On my laptop, which I leave in the living room, is a sticker that states "Non-judgement day is near." My mom bought if for me, I liked the play on words and general message, so on the laptop it went. Apparently, when I was in the bathroom, my FIL made a point of pointing out my sticker to my MIL, who really could have cared less. Whatever.

We get in the car to go to lunch. Our original plans entailed going to Red Robin, which Dean thought was close by. As it turns out, Red Robin was actually a casino called Red & Jerry's. No one really cared, we just figured we'd go to a different burger joint. No one, that is, except for FIL. He got super-irritated, whipped the car around, yelled at other drivers for reasons unknown, and generally acted like a big baby about the whole thing.
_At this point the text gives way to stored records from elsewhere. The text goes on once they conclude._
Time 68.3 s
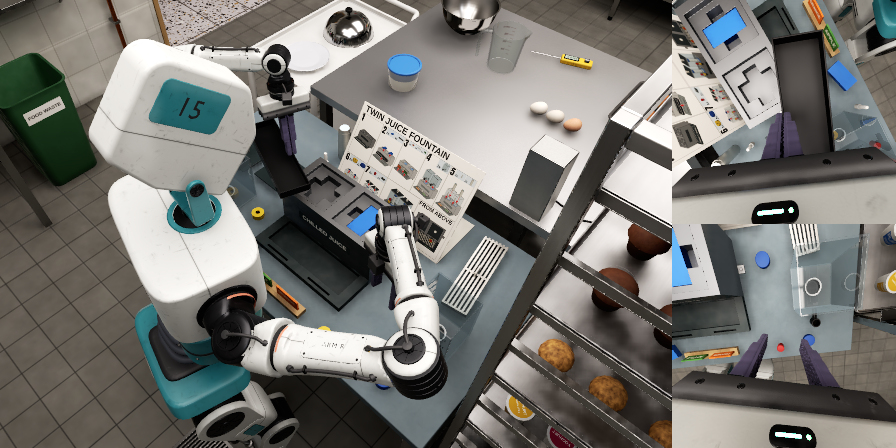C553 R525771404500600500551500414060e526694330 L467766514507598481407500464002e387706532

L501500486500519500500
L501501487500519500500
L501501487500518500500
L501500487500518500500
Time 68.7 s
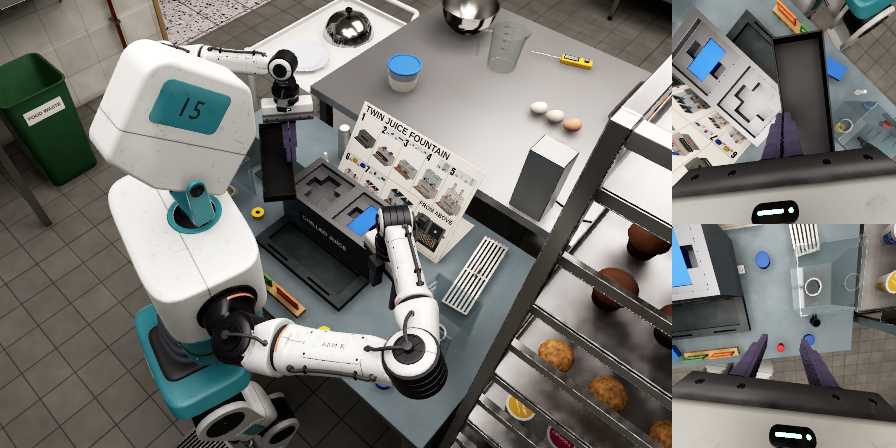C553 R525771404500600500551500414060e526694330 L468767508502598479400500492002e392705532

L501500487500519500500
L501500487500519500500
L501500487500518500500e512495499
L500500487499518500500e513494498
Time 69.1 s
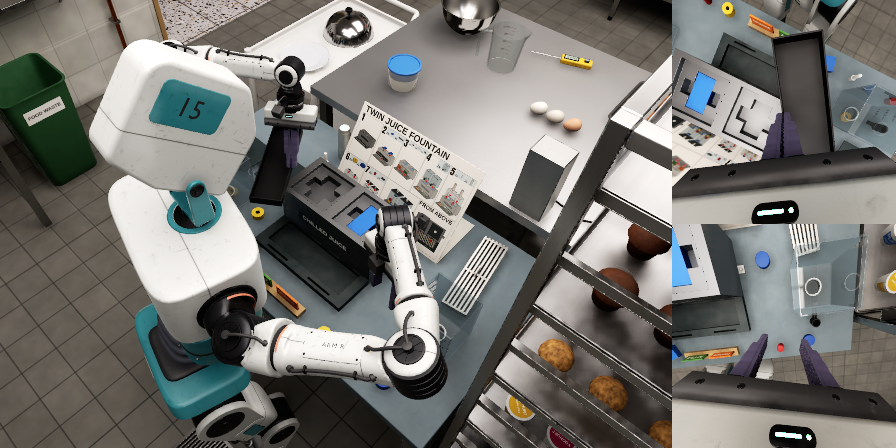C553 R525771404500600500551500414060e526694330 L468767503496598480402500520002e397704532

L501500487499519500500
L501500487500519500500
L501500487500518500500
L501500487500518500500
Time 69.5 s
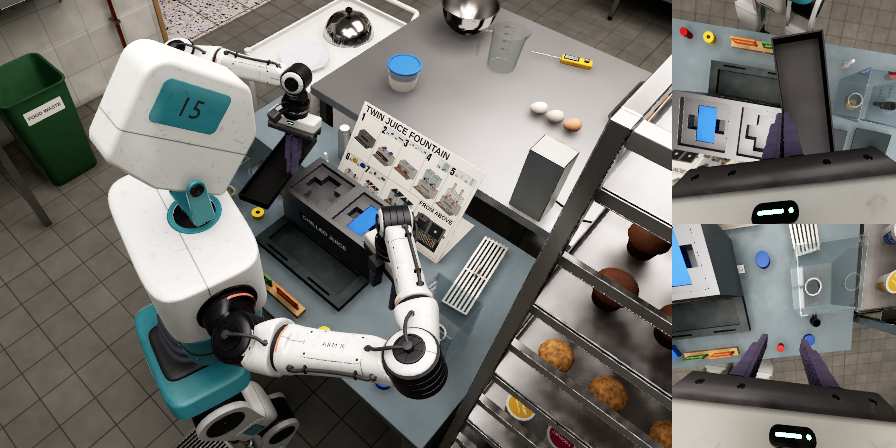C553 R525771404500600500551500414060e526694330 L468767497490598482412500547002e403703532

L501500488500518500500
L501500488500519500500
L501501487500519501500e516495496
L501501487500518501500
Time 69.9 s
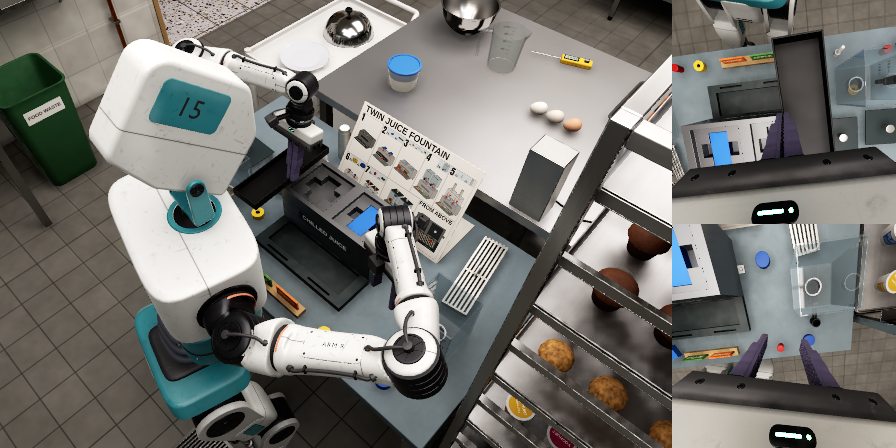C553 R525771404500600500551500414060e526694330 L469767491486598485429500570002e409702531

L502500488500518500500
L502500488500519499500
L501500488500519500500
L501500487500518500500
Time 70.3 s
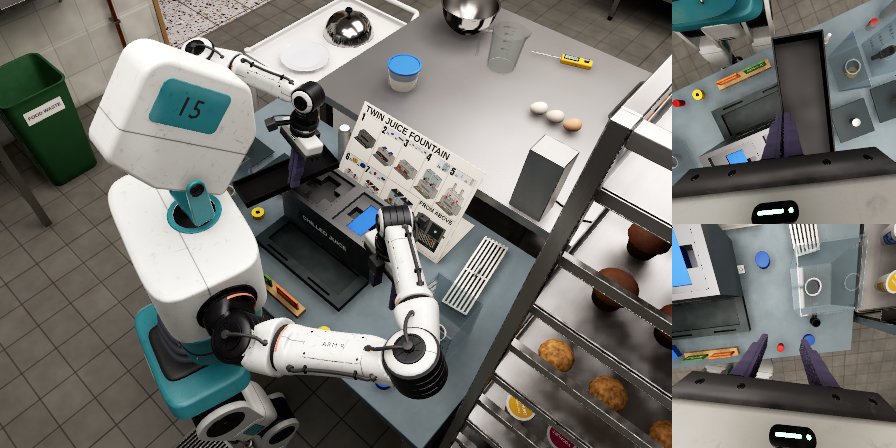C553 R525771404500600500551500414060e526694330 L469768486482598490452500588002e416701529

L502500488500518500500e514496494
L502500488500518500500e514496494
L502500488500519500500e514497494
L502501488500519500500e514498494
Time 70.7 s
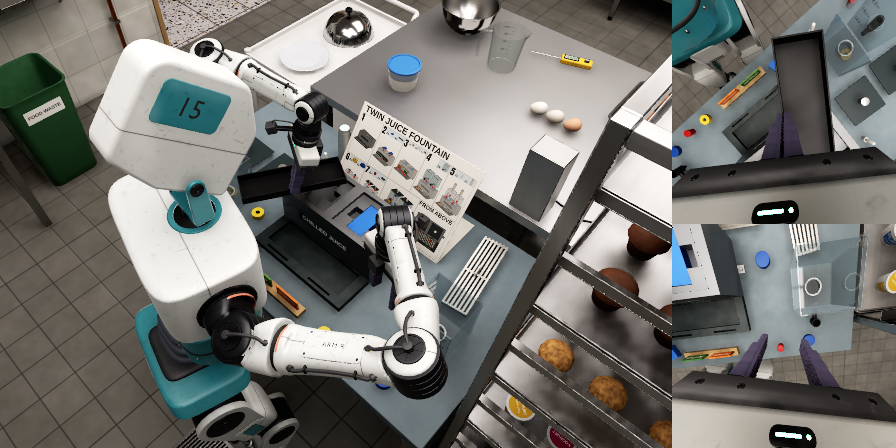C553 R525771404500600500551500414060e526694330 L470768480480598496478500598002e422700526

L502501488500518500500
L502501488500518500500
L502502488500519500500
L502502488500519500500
We settled on going to Chili's. When we got there, there was a five minute wait for a table. FIL had plenty to say about this. He bitched at the host about why we couldn't sit at some table that was cleared. I spent a good part of my early twenties waitressing, so I tried explaining to FIL that the empty table was probably part of a section from a waitstaff who's shift had been cut, but he didn't want to hear it.
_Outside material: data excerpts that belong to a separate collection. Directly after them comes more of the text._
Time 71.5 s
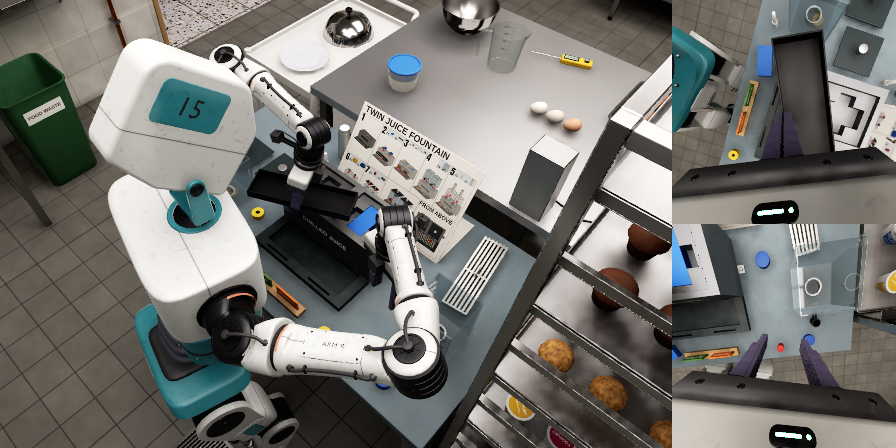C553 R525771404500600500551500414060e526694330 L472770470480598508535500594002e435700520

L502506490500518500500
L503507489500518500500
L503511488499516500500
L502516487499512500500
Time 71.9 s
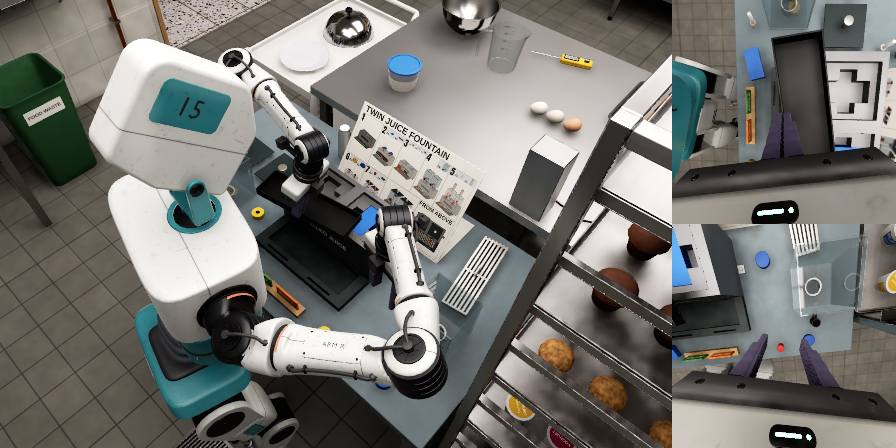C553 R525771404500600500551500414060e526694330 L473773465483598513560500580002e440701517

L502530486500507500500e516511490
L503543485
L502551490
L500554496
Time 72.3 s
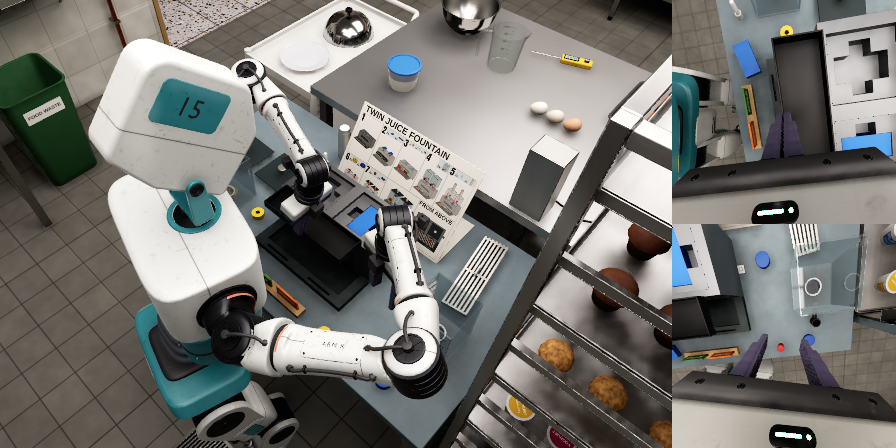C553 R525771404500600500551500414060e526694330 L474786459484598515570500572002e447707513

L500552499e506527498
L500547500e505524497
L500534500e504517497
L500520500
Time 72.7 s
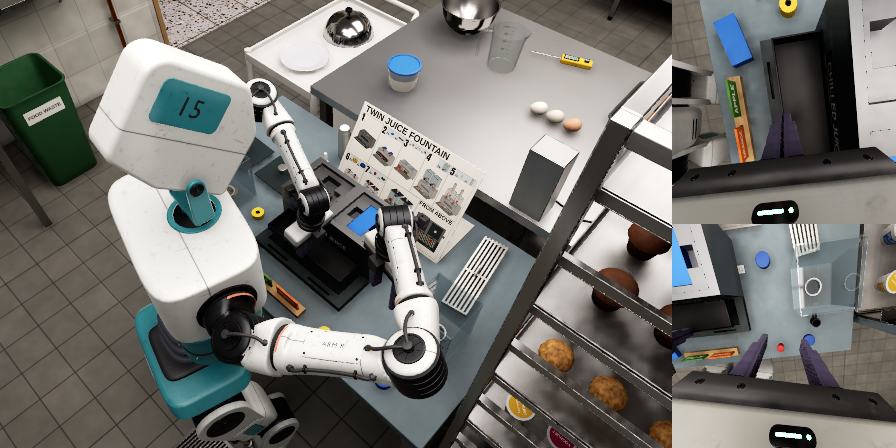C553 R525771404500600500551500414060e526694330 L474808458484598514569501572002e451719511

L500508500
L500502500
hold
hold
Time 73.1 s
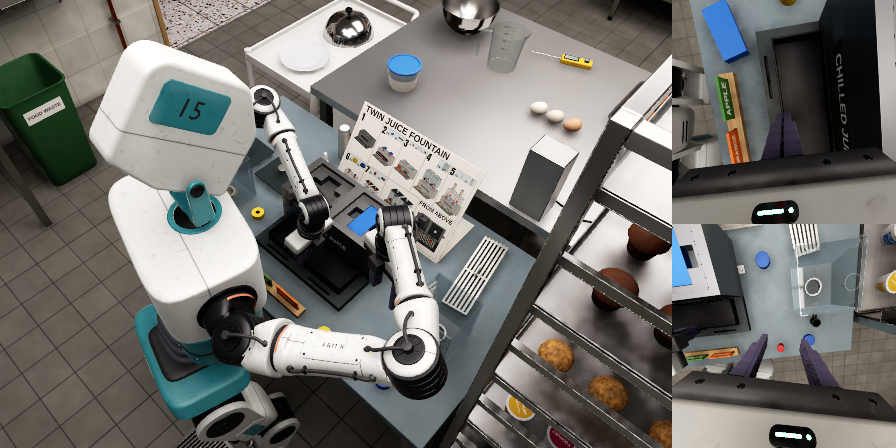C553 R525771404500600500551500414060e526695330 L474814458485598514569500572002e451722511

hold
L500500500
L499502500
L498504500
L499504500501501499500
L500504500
We ended up getting seated after about a three minute wait. Both Dean and his dad ordered cheeseburgers well done. As science will tell you, a well-done piece of meat is going to take a longer time to cook than my chicken salad or say, a medium burger. Dean's dad spent the majority of our time at the table complaining about where his food was, bitching when other patrons got food before him (one of which was a family that ordered an appetizer of chips and salsa). I told him that well-done burgers were going to take longer to cook that most food, to which he replied "Oh yeah, right,so it's my fault".

I got so irritated that I went to the bathroom and sat in a stall for ten minutes. I didn't care if they thought I was constipated.
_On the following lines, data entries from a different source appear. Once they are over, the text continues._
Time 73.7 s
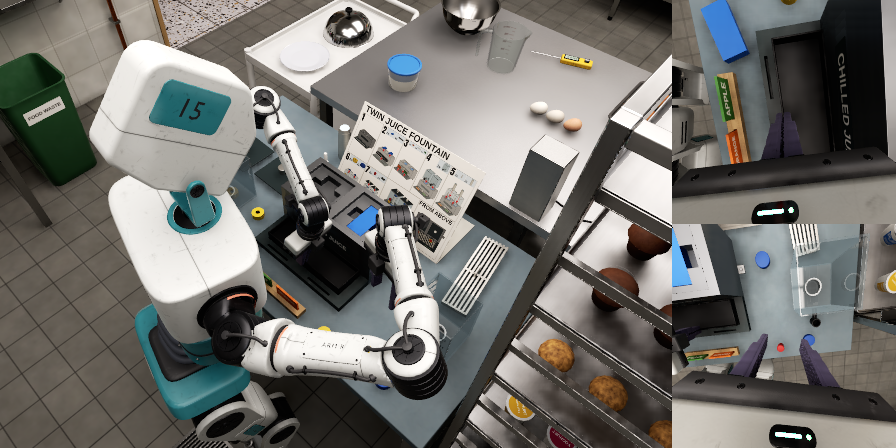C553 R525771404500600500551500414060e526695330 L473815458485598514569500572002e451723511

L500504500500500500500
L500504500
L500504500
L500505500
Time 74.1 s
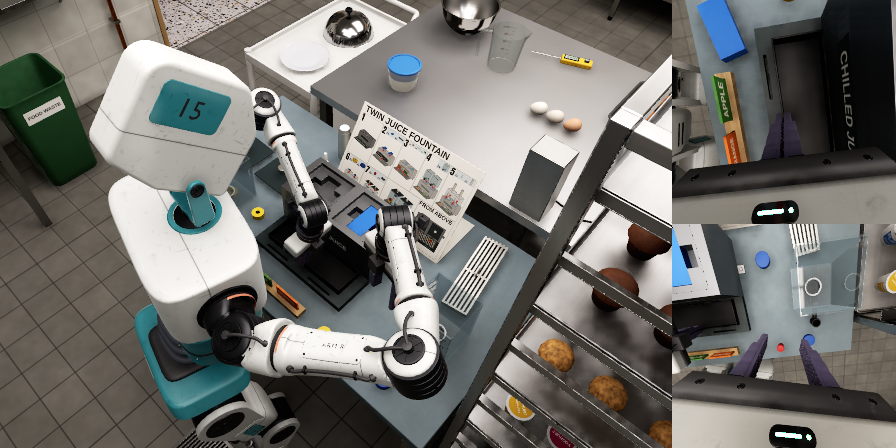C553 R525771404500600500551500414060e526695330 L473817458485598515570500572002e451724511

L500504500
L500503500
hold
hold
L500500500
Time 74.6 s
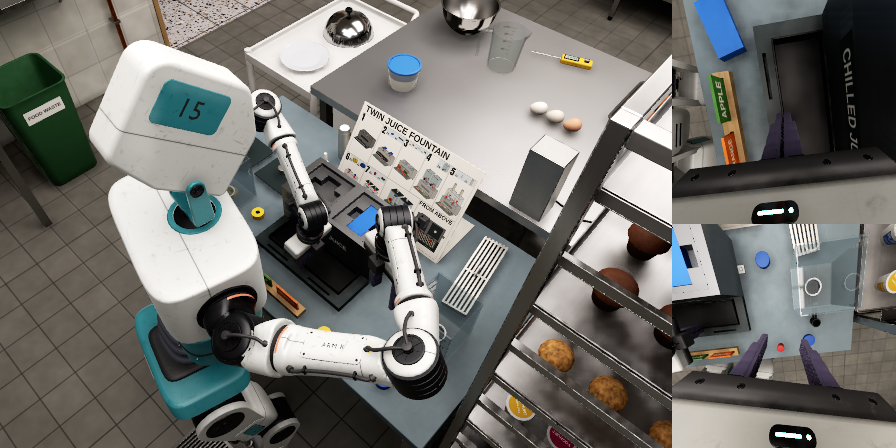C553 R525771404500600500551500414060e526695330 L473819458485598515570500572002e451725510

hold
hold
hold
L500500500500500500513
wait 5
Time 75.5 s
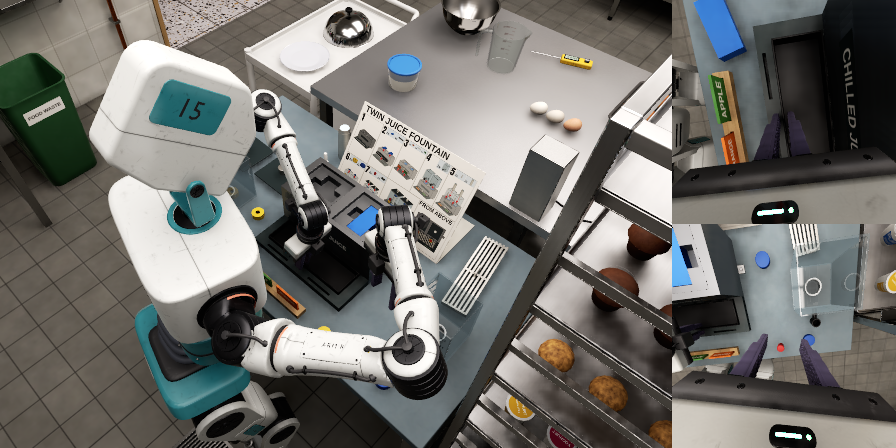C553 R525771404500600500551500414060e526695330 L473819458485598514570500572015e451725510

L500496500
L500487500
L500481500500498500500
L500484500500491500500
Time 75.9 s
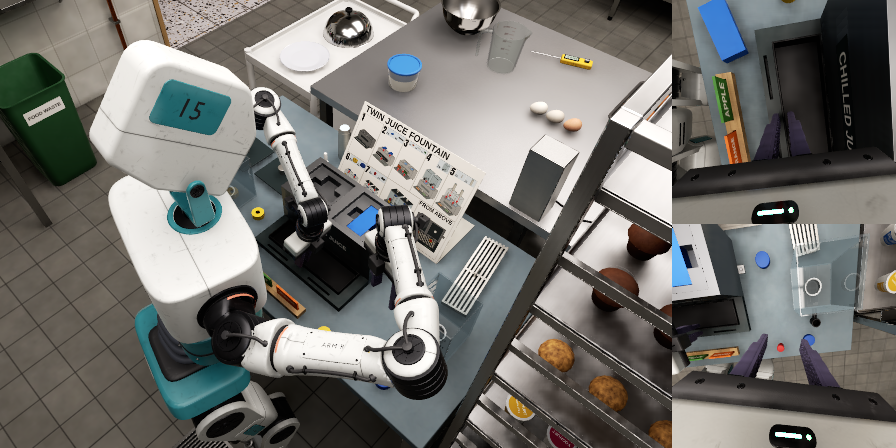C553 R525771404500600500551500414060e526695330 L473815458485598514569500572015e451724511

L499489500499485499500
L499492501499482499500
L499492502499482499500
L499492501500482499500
The most infuriating part of the whole ordeal was that he kept blaming the waitress for his food not arriving in a timely manner. Like she was back there, plotting against him, laughing about his foolishness at ordering a well-done burger. To further illustrate his nature, when the waitress came around to refill our drinks, he never said a word to her about where his burger was. He had no problem bitching a blue streak to his family about the shitty service but was too much of a pussy to ask the waitstaff were his food was.

What a miserable experience. When I graduate college, we're going a to a movie. There if he complains, he'll get kicked out.